Machine‑Learning Operations (ais ml)

View as Markdown

Introduced in v3.30, the ml namespace is intended for commands that target ML‑centric data workflows — bulk extraction of training samples, cross‑bucket collation of model artifacts, and manifest‑driven slicing of large corpora.

In this document:

  • ais ml get-batch – one‑shot consolidation of objects (and archived sub‑objects) into a single TAR/TGZ/ZIP/TAR.LZ4.

  • ais ml lhotse-get-batch – higher‑level driver that reads Lhotse cut manifests and spawns one or many get-batch jobs on your behalf.
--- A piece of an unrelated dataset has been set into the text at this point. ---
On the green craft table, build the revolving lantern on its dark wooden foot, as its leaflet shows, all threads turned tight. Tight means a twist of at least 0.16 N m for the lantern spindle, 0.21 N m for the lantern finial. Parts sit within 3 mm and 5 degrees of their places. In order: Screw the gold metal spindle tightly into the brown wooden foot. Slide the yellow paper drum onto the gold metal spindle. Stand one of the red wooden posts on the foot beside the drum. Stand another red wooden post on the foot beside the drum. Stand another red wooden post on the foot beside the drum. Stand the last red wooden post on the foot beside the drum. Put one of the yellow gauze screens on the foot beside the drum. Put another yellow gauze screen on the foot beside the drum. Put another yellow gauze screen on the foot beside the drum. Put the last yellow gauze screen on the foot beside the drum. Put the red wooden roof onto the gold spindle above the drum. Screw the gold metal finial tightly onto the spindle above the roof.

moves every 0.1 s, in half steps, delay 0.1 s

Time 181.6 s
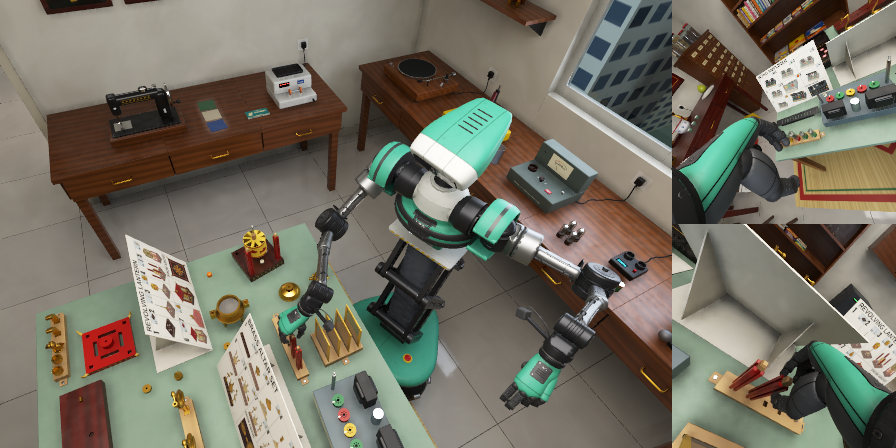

Jump straight to the section you need:

Table of Contents


Subcommands

1$ ais ml <TAB><TAB>
2get-batch # Consolidate objects / archived files into one archive
3lhotse-get-batch # Drive multiple get‑batch runs from Lhotse manifests

--help is available at every level:

1$ ais ml get-batch --help
2$ ais ml lhotse-get-batch --help

ais ml get-batch

Fetch one set of inputs—objects, archived files, or byte ranges—possibly spanning multiple buckets and providers, and package them into a single output archive. Default format is TAR; pass the destination name with .tgz, .zip, .tar.lz4, etc. to switch.

Typical uses:

  • Build a reproducible training snapshot from disparate buckets.
  • Extract a handful of files from a huge shard without rewriting the shard.
  • Stream an archive directly into a training job (--streaming).

Usage

1ais ml get-batch [SRC ...] DST_ARCHIVE [flags]
2
3# SRC can be:
4# - bucket or virtual directory (ais://speech/)
5# - single object (s3://models/chkpt‑001.pth)
6# - archived path inside an object (ais://data/shard.tar/file.wav)

Examples

GoalOne‑liner
Package two objects as training.tarais ml get-batch ais://dataset --list "audio1.wav,audio2.wav" training.tar
Build compressed range archiveais ml get-batch ais://models --template "checkpoint-{001..100}.pth" model-v2.tgz
Extract a single file from a shardais ml get-batch ais://data/shard.tar/file.wav dataset.zip
Drive via JSON spec on diskais ml get-batch training.tar --spec batch.json
Inline YAML spec, stream to diskais ml get-batch /tmp/out.tar --spec '{ in: [...], streaming_get: true }' --streaming

Key Options

FlagPurpose
--spec, -f PATHJSON or YAML request; overrides CLI flags.
--list OBJ1,OBJ2,...Explicit comma‑separated object list.
--template STRBrace‑expansion template (supports ranges, steps).
--prefix DIR/Only objects whose names start with the prefix.
--omit-src-bckStrip bucket name inside the resulting archive.
--streamingStream archive as it is built (lower latency, constant memory).
--cont-on-errKeep going on per‑object errors (best‑effort).
--yes, -yAssume “yes” to all prompts (non‑interactive).
--non-verbose, -nvMinimal progress output.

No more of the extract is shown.